Teen activists, the problems they face, how they stand against them and how you can help.

Being an activist, it’s a wonderful thing. It’s you – going out there and making a change in the world, for the better good. Its precise dictionary definition is


The policy or action of using vigorous campaigning to bring about political or social change.


No matter how you put it, it will always be a great thing to do. But activism – or making a change isn’t always easy, people will always try to prevent you from chasing your passion. And people will always try to drag you down. This article will talk about the top 3 challenges that an activist could face, reasons, top 2 ways you can stand against the challenges, and top 4 reasons of how you can support.



  1. Many people that hinder you from going out there and making a change do it because they don’t think you have it in you.
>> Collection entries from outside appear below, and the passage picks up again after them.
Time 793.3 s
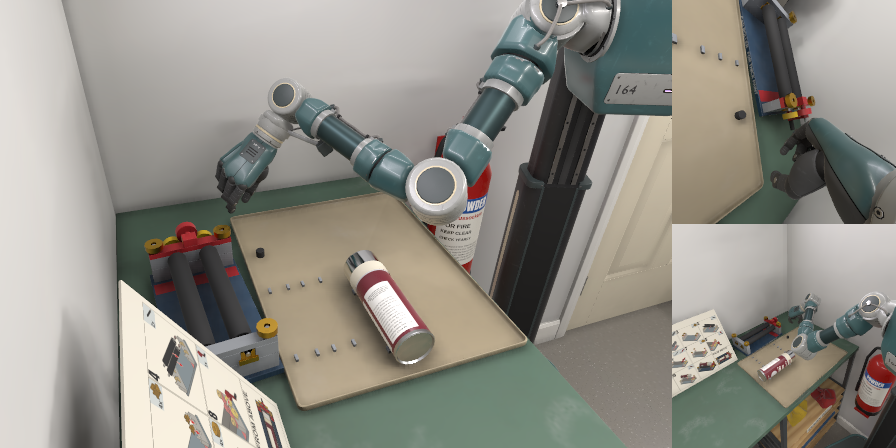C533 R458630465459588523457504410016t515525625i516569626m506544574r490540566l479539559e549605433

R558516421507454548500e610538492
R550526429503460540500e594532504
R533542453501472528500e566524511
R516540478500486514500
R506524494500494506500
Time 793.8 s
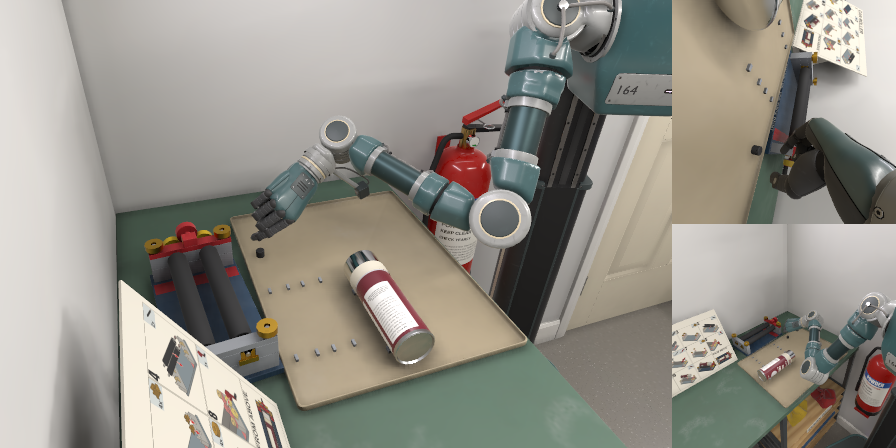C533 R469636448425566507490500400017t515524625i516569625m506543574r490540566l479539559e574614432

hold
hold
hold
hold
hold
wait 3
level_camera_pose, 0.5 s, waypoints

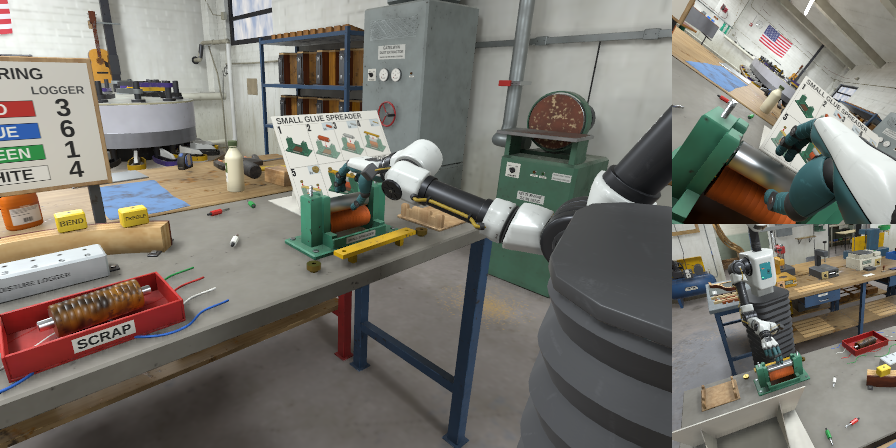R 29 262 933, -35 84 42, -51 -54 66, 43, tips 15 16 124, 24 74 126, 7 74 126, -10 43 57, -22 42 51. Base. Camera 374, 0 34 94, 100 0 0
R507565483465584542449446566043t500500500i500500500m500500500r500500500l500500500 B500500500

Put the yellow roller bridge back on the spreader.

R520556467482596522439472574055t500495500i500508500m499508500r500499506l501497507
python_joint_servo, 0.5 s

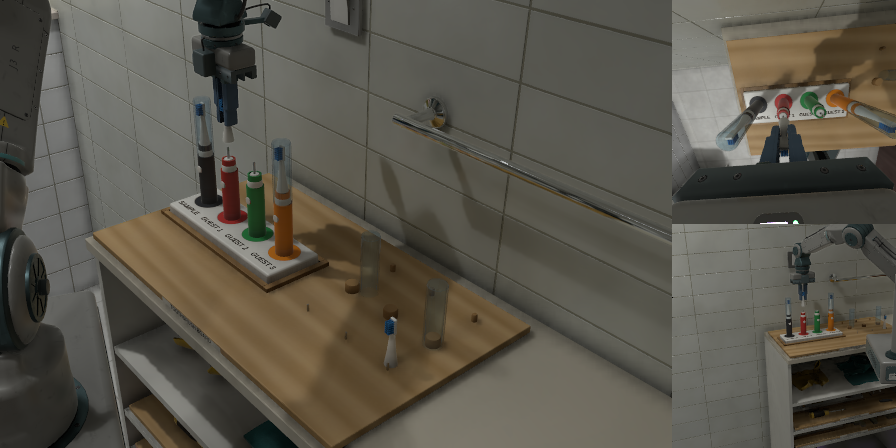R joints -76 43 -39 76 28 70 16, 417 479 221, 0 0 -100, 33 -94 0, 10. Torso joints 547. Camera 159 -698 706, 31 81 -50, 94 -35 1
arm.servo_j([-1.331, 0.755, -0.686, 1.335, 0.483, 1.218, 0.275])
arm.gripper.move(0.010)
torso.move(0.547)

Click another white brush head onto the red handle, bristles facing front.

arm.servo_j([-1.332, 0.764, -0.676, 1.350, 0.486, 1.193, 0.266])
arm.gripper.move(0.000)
People are used to seeing kids and teens as the children who need to be told what to do, who need to know what’s right and wrong. Many are used to seeing adults as older, or more mature people going and making a change, because we have this stereotype – that adults can do more and have more potential than kids, but the only thing is -adults can only solve the problems they have, the problems kids and adults face often different. So if an adult doesn’t even face a problem how can they solve it?

This is why more teens who are mature enough are stepping up to solve their own problems, but still this stereotype won’t get out of our head and many people don’t care or want to stop a teen activist from making a change because they don’t think they have the potential to make a change and think they’re wasting their time.

2) Criticism


Criticism, this is the most common yet, the hardest barrier to pass. There can be extreme criticism or hostility and small forms of criticism

Extreme criticism happens when a group of people hate an activist so much, that would go length such as killing to spew out their revenge, a classic example is Malala, the Taliban a strong terror group hated that she was defying their rules, that they decided to go and try to kill her.

Another example is Matthew Williams – an anti-violence activist who was shot because some people did not like the work he was doing according to this article.

CHICAGO — Matthew Williams was a passionate anti-violence activist who moved to Chicago in search of a “new life,” a friend said.

Then – small forms of criticism and hatred, it’s kind of when 100 people throw hundreds of toothpicks that don’t hurt singularly but can kill you plurally. It’s when people don’t think that what you’re doing is important, when people dislike what you’re doing, or people don’t care

An example of criticism is the one McKenna Pope faced – many people insulted and tried to convince her it’s a waste of time – her trying to reach out to Hasbro to change a product –

Here are some extremely rude and discouraging comments and criticism she faced –

  • (disgusting liberal moms, wanting to make their sons gay)

  • (People always need something to {female dog} about)


Another example according to this article why Pakistan hates malala is shown through a twitter post, the criticism boiled down to this –


There’s nothing special about Malala. Many Pakistani children suffer worse fates than Malala. What has Malala ever done for Pakistan? Why does the world love Malala so much? And if Malala really cares about Pakistan, why doesn’t she come back?

The vitriol also included a bizarre but common conspiracy theory: Her shooting was staged.

3) Sometimes natural circumstances don’t let you move forward, It’s not always people that hinder you from pursuing your dream, sometimes – as in the case of William Kamkwamba, to actually quote from the article – the boy who harnessed the wind –


William wanted to study science in Malawi’s top boarding schools. But in 2002, his country was stricken with a famine that left his family’s farm devastated and his parents destitute. Unable to pay the eighty-dollar-a-year tuition for his education, William was forced to drop out and help his family forage for food as thousands across the country starved and died.

Everything above has been strong challenges that young teen activists face, and my theory on why they are there. Up there has been quite heavy to take in, I understand and I will be closing my computer soon but let me first state the top 2 reasons how you can keep going and the top 4 of how you can support.

How to stand against all of the challenges:



  • Focus on the people who support you, and your cause, because there will always be haters and supporters. So look at your supporters and stand by them – listen to them. Stay with them, because once, you start to listen and be with the haters, you can never, ever get anywhere



  • Determination, it really is one of the only ways, to survive, just keep going – until you find a result, keep going, keep going, keep going.


How to support:

  • Give a reaction, as sometimes – no reaction can hurt worse than a bad one
  • Reach out, go out of your way to help if an activist posts something – if you like it, go post something to support it.
  • Take it seriously – don’t treat it as a joke
  • If you disagree, just try to make changes and be respectful instead of just shooting down the idea
  • If you think it’s absolutely unnecessary, ask – ask why do they want to do it, and if you still think it’s useless, give a tiny bit of support – even if you don’t mean it – just a comment of cool idea can make a difference



So, Being an activist, it’s a wonderful thing. It’s you – going out there and making a change in the world, for the better good.

But everyone faces challenges, and now you’re aware of them, and know simple ways to just help.